According to Hentschel's ideas, a primarily agricultural production site should become a “human garden”, a “place of high racial culture” with the aim of creating a “new national upper class”. Recourse to the alleged forms of marriage of the ancient Germanic peoples (in which, in Hentschel's opinion, “the strong and capable slew nine of his weaker opponents and claimed the women for himself”), a single marriage for a time between about one thousand women and one hundred should be in a Mittgart settlement Men rule. The practical implementation of such plans failed because there were not enough women for such settlements.

During and after the First World War, Hentschel's stock assets became worthless. In the "Keim-Siedlung Niegard ", located in a peat area near Westerwanna , he built a new existence and in 1923 called for the formation of the Artam League . He thus triggered the founding of the Bundischen youth movement of the Artamans , which Heinrich Himmler and Walther Darré also joined.

He gave up his party membership in the NSDAP ( membership number 144.649) on August 1, 1929, according to reports from the NSDAP district in East Hanover, in December 1932.
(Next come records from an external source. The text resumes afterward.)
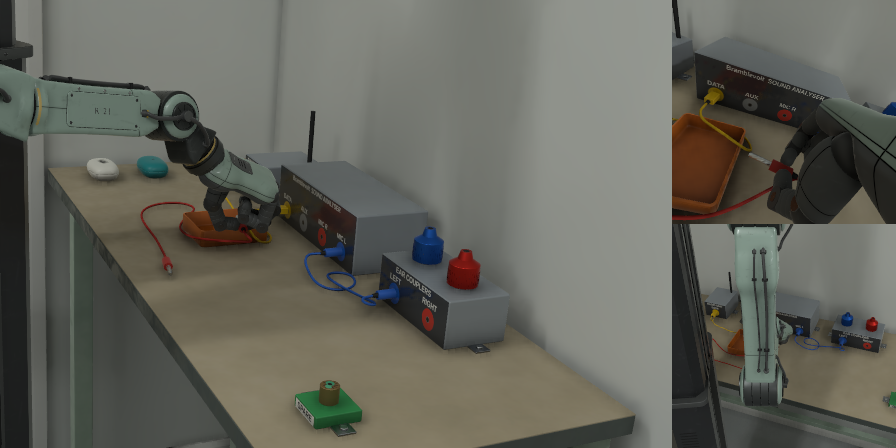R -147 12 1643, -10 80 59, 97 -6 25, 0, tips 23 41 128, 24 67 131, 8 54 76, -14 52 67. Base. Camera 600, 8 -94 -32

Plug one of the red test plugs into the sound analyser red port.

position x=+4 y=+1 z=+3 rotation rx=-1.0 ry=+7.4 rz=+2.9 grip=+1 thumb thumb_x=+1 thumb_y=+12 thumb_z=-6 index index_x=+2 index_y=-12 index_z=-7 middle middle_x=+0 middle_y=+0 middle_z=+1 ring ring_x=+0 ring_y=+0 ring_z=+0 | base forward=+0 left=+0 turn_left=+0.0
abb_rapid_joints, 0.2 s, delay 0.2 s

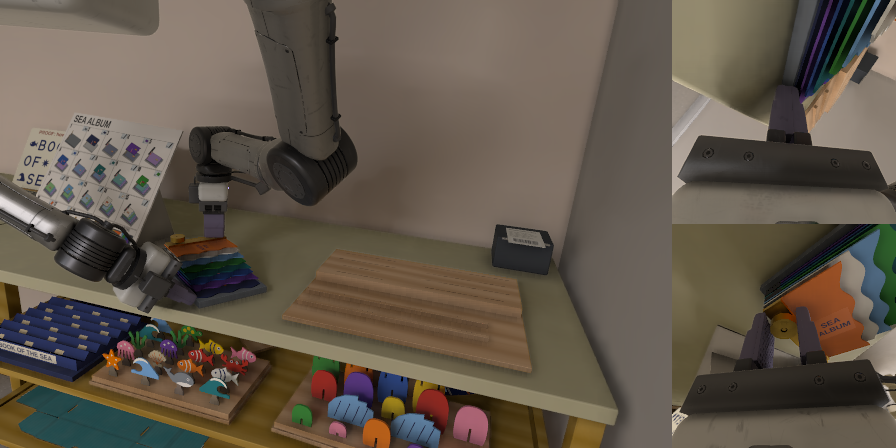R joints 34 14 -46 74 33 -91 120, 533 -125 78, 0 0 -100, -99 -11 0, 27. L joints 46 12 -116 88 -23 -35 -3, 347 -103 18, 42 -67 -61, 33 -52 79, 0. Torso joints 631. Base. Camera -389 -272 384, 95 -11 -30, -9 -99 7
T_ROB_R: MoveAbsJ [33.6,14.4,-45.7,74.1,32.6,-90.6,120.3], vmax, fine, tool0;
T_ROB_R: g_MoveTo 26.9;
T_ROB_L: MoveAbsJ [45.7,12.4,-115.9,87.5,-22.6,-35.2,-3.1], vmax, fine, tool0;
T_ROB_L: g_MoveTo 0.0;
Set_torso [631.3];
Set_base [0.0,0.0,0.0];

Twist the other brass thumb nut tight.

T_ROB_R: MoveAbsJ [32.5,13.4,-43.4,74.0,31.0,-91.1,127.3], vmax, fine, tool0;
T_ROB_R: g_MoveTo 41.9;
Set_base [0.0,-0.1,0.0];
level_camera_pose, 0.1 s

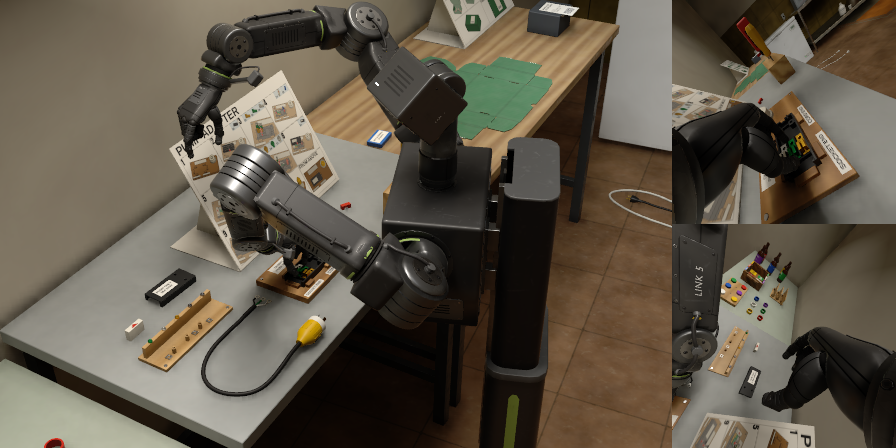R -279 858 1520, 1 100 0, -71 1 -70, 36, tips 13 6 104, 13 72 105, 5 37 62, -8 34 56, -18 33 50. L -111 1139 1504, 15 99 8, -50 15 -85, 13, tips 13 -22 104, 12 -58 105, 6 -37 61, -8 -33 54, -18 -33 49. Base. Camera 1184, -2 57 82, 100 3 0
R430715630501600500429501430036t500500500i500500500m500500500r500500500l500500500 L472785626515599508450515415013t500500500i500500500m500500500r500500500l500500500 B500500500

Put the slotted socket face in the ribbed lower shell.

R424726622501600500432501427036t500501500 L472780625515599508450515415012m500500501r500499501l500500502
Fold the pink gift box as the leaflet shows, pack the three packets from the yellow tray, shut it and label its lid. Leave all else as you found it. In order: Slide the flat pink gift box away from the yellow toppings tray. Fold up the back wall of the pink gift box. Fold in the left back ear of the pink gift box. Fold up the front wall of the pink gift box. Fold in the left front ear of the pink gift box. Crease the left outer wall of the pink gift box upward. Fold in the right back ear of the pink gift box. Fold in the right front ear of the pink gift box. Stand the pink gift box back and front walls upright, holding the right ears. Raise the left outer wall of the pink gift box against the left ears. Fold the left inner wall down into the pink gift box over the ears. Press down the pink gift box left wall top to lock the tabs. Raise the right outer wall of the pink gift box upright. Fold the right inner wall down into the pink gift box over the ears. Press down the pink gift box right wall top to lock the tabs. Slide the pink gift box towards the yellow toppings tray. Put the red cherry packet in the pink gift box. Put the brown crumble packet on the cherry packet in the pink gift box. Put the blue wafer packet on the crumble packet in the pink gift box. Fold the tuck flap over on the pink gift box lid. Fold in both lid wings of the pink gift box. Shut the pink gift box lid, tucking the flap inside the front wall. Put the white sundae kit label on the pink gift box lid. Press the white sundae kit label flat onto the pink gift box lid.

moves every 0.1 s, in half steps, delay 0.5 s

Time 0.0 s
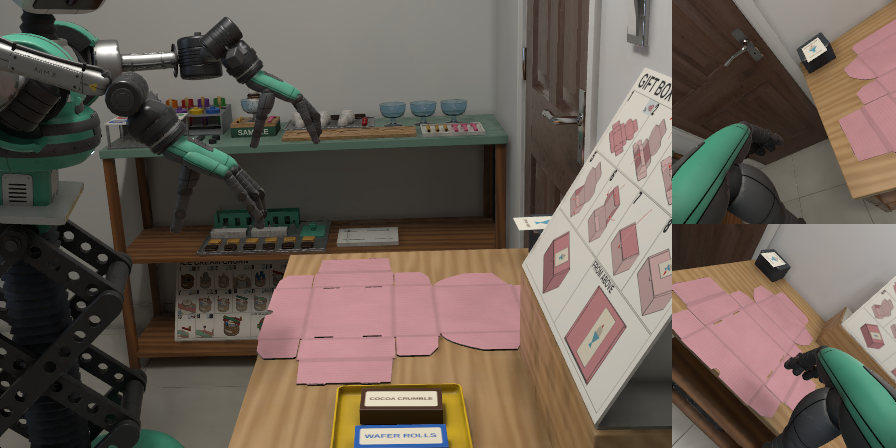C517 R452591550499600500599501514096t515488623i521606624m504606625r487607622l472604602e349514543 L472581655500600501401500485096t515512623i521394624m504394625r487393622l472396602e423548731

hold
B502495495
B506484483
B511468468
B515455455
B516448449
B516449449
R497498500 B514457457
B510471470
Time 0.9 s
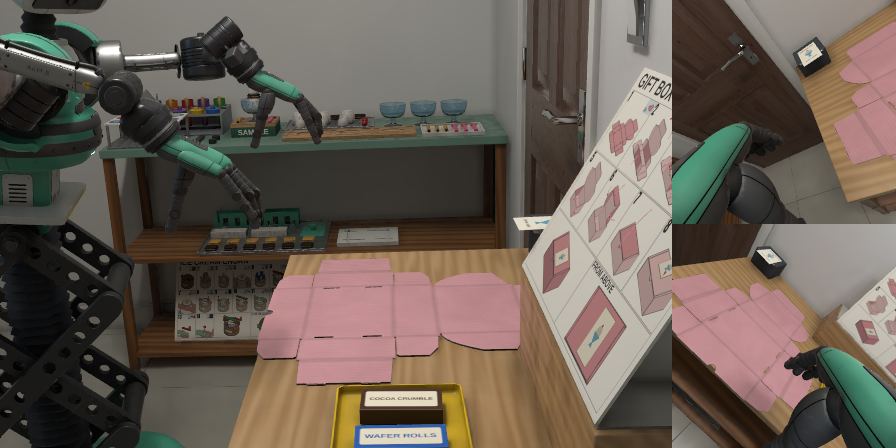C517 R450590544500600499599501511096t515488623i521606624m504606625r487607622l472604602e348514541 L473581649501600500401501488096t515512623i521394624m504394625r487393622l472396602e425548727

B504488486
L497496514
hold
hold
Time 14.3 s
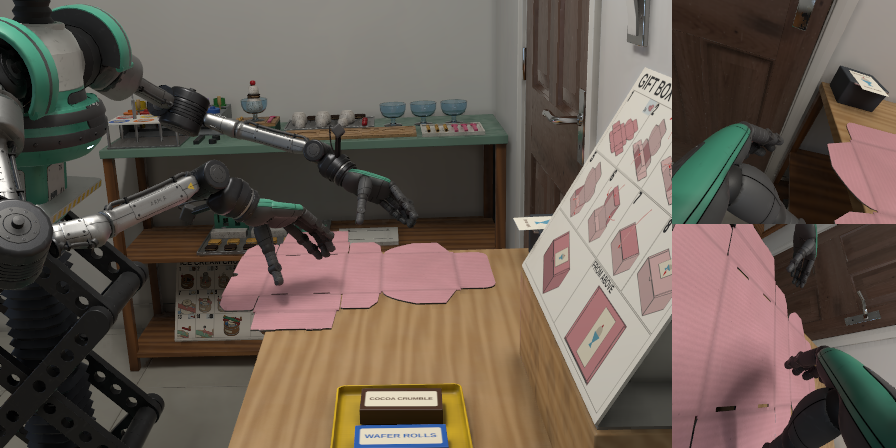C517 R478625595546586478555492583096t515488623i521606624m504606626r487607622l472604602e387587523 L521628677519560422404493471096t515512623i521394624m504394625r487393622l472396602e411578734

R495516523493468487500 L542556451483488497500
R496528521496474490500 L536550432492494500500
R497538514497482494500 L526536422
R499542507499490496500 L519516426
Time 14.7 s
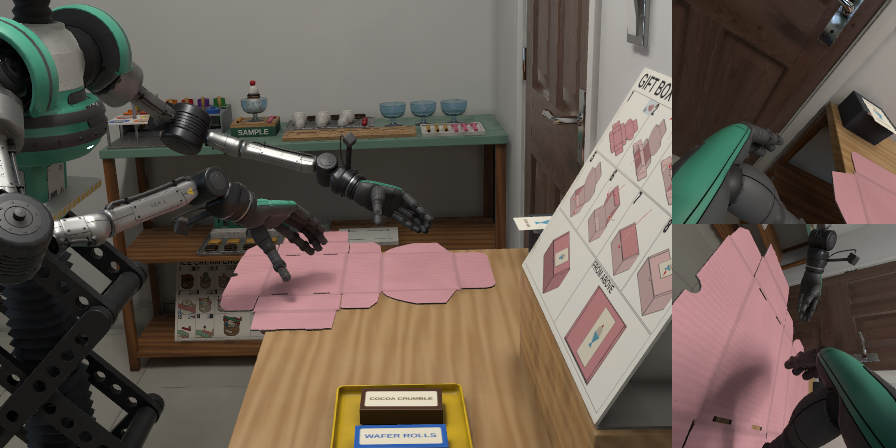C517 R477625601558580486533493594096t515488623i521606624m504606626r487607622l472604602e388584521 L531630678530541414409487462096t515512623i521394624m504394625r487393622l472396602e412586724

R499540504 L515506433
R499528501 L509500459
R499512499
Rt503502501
Hentschel had numerous followers. His teacher Ernst Haeckel z. B. shared his views on racial hygiene . Further admirers were Erich Ludendorff and Adolf Hitler , who handwritten congratulations to the Hentschel couple on their diamond wedding in 1941 - despite leaving the party. Hentschel's influence on National Socialism consisted in addition to the nationalist ideas, as it was finally expressed in Lebensborn , above all in the implementation of the Hitler salute initiated by him .

literature

  • Dieter Löwenberg: Willibald Hentschel (1858-1947), his plans for human breeding, his biologism and anti-Semitism . University of Mainz, Mainz 1978 (dissertation).
  • Gregor Pelger: Willibald Hentschel . In: Handbook of the Volkish Sciences. People - institutions - research programs - foundations. Edited by Ingo Haar , Michael Fahlbusch . Among employees v. Matthias Berg, Munich 2008, ISBN 978-3-598-11778-7 , pp. 239–243
  • Uwe Puschner: Volkish intellectuals? The example of Willibald Hentschel. In: Intellectuals and Anti-intellectuals in the 20th Century. Edited by Richard Faber , Uwe Puschner . Peter Lang, Frankfurt 2013, pp. 145–184
  • Günter Hartung: German fascist literature and aesthetics. Collected studies and lectures. Leipziger Universitätsverlag , 2001 ISBN 3934565921

Individual evidence

  1. Uwe Puschner : Mittgart - a national utopia . In: utopias, visions of the future, thought experiments. Literary concepts from another world in western thought from antiquity to the present . Edited by Klaus Geus . Frankfurt / Main: Peter Lang, pp. 153–181 (= civilization and history 9)
  2. Matthias Piefel: Anti-Semitism and Völkisch Movement in the Kingdom of Saxony 1879-1914 . V and R Unipress, Göttingen 2004, p. 40.
  3. ^ Uwe Puschner: Hentschel, Willibald . In: Handbook of Antisemitism: Anti-Semitism in Past and Present . Edited by Wolfgang Benz . Volume 2/1 People A – K, Walter de Gruyter, Berlin 2009, pp. 351–353, here: p. 353.
  4. a b Gregor Pelger: Willibald Hentschel . In: Handbook of the Volkish Sciences. People - institutions - research programs - foundations . Edited by Ingo Haar u. Michael Fahlbusch. Among employees v. Matthias Berg, Munich 2008, pp. 239–243, here: p. 243.